I know that is statement is not yet proved. But I am asking on a weaker version: 
Show that there is infinitely many indices $k$ such that between $p_{k}²$ and $p_{k+1}²$ there are at least four prime numbers.
 A: Theorem: For any constant $c$ there are infinitely many primes $p_k$ such that there are at least $c$ primes between $p_k^2$ and $p_{k+1}^2$. 
Proof: Fix a $c$. Assume that for sufficiently large $k$ there are never more than $c$ primes between $p_k^2$ and  $p_{k+1}^2$. Then for sufficiently large $n$ there are never more than $c$ primes between $n^2$ and $(n+1)^2$ (since for any $n$, we have some prime $p$ with $p \leq n$ and with the next prime greater than $n+1$). Let $N_c$ be a constant such that for $n>N_c$ there are no more than $c$ primes between $n^2$ and $(n+1)^2$. Let $x$ be a sufficiently large number. Then by counting how many perfect squares are less than $x$, $\pi(x) \leq \pi(N_c) + c(1+\sqrt{x})$. This implies that $\pi(x) = O(\sqrt{x})$ which contradicts the Prime Number Theorem. 
This can be adapted with a small amount of work to get actual bounds on how many primes one should get between $n^2$ and $(n+1)^2$ for sufficiently large $n$ just from the PNT. In particular, some should have around a constant time $\sqrt{x}/\log  x$ primes. But there's really no content here involving primes. Any sufficiently dense sequence would satisfy this sort of thing. 

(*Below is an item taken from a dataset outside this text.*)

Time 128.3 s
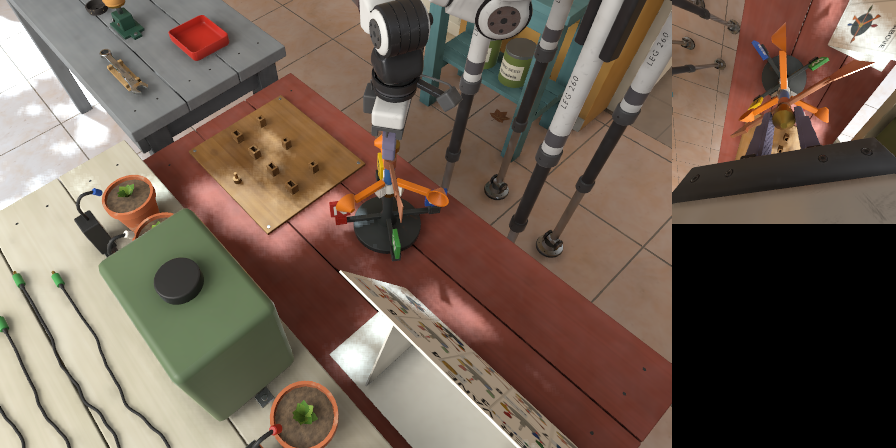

If you do want the strongest result that we can use given current literature, then it follows from this paper by James Maynard that for any constant $m$, there is a constant $c_m$ such that there are infinitely many primes $p$ such that there are at least $m$ primes between $p$ and $p+c_m$. This is a much stronger result, but it also implies the result you want. The constants for Maynard's sort of results a big though and his theorems give a bound for $c_m$ which grow roughly exponentially in $m$.